The president of Farmaindustria, Fina Lladós, calls for a regulatory framework that improves the country’s competitiveness in order to turn the current situation of global uncertainty into an opportunity.
She points out that more than €3 billion invested annually in Spain by pharmaceutical companies is at stake
Lladós participates in BioSpain 2025, alongside the Secretary of State for Health, Javier Padilla, and the director of the Carlos III Health Institute, Marina Pollán
Marina Pollán (Carlos III), Javier Padilla (Ministry of Health), Fina Lladós (Farmaindustria) and Ion Arocena (AseBio).
farmaindustria.es
With the first year of the 2024-2028 Pharmaceutical Industry Strategy about to come to an end, the president of Farmaindustria and managing director of Amgen in Spain, Fina Lladós Canela, analysed on Wednesday what has been the first sectoral strategy in our country, which she described as a ‘milestone’ and added, ‘it came at a very opportune moment’.

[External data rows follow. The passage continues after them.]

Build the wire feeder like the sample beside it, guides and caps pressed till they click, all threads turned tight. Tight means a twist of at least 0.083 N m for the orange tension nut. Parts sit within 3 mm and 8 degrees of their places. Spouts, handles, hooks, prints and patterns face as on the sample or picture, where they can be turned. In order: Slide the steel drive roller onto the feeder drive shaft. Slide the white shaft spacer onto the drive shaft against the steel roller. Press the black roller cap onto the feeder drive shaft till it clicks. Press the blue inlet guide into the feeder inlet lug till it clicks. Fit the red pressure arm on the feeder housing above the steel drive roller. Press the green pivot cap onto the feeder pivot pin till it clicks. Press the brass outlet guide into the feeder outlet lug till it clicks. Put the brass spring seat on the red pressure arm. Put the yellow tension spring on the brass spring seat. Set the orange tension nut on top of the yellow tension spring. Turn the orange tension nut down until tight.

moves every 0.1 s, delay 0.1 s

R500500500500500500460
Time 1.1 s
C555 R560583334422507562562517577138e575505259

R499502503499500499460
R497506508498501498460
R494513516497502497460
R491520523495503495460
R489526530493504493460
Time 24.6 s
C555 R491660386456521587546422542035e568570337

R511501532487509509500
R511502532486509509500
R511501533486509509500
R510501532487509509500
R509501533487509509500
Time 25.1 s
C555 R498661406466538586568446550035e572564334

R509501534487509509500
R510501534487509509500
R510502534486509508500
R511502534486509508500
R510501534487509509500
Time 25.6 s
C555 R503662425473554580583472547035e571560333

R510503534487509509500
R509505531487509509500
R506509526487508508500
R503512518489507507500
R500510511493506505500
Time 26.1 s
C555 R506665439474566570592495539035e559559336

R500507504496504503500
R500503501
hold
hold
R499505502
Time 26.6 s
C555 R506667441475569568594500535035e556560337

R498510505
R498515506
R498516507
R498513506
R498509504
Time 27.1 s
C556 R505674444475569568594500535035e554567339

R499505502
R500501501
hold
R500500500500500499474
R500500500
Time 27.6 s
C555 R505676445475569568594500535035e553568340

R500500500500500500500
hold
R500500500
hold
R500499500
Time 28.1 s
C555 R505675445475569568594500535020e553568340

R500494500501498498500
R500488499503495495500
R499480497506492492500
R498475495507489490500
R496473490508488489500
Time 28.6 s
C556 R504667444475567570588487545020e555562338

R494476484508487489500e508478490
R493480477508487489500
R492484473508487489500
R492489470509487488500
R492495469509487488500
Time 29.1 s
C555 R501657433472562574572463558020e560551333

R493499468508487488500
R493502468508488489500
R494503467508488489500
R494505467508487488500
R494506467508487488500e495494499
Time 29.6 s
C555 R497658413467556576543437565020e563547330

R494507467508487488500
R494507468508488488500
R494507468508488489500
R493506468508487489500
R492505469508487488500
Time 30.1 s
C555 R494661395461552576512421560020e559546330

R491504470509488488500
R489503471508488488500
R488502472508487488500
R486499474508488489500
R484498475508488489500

She did so within the framework of BioSpain 2025, which is currently being held in Barcelona, sharing a discussion with the Secretary of State for Health, Javier Padilla, the director of the Carlos III Health Institute, Marina Pollán, and the managing director of the Spanish Association of Bio-Companies (AseBio), Ion Arocena, who acted as moderator.
As Lladós pointed out, the Strategy focuses on ‘three fundamental points for our sector: the promotion of biomedical R&D, a commitment to manufacturing to ensure strategic autonomy, and improved access to new medicines for patients.’
In this regard, he pointed out that Spain is one of the world leaders in clinical trials and is a major producer of medicines in Europe, with more than 180 plants, 111 of which produce medicines for human use. ‘Despite these strengths, the geopolitical context is becoming increasingly complicated, with the trade pressures we are already experiencing from across the Atlantic and the explosion of China and other Asian powers,’ he said.
Spain needs to regain the competitiveness it has lost in Europe compared to the United States and Asia through new pharmaceutical legislation that protects industrial property and promotes innovation, both at European level, with the future Biotechnology Law, and at national level, with the Draft Law on Medicines and Health Products. “We have a great opportunity in the biopharmaceutical sector, but we must review policies to maintain and increase its potential to attract investment in R&D and in industrial and digital assets. Other directly competing countries are doing so, and action is needed. Otherwise, existing opportunities will be lost and the more than €3 billion that pharmaceutical companies invest annually in Spain could even be put at risk,” said the president of Farmaindustria.
The 2024-28 Pharmaceutical Industry Strategy is a roadmap with principles for action that requires regulatory development and a series of other actions and details to be developed together with the parties involved within a joint governance framework. To this end, Lladós has proposed seven key lines of action to boost a strategic sector such as the pharmaceutical industry: developing a predictable and attractive regulatory framework for innovation, both in Spain and in Europe; strengthening the innovation ecosystem; adapting new environmental legislation; reviewing the mandatory contributions of the pharmaceutical industry; continuing to develop the incentives of the Profarma Plan; restoring the attractiveness of R&D deductions in corporate tax; and developing new incentives for the production of strategic and biological medicines.
‘The pharmaceutical industry will continue to advocate that constant, honest and loyal dialogue between the public administration and the private sector is the best way to optimise the health, economic and social impact that our sector can contribute to society,’ he concluded.